Thank you for this patch!  I think this is a successor of the patch[1] that you
posted before.  Thank you very much for continuing this work.

Nonetheless, could you please add more description about this patch including
changes you made from the previous version?  I'm especially curious if the
concern[2] that David raised to the previous version is solved.

The CoW concern is resolved upstream now.
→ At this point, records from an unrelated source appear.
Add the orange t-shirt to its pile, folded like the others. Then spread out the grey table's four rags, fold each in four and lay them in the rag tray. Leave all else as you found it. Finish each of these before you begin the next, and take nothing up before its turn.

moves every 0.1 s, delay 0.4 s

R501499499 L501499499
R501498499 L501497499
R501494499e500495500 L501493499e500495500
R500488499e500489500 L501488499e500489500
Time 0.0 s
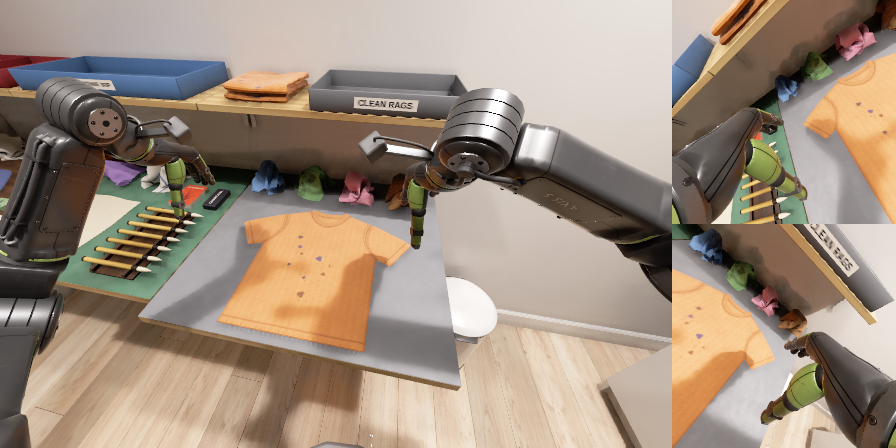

You can convert pte_write(pte) -> !ptw_write(pte) without risking weird interactions with DMA etc.


Motivation of
this patch including expected usage (I remeber that you mentioned using this
feature to find KSM-candidate memory regions, but I'm curious if you found more
potential usages) and test/evaluation results if available.

Adding comments below to things that stand out to my eyes on a glance.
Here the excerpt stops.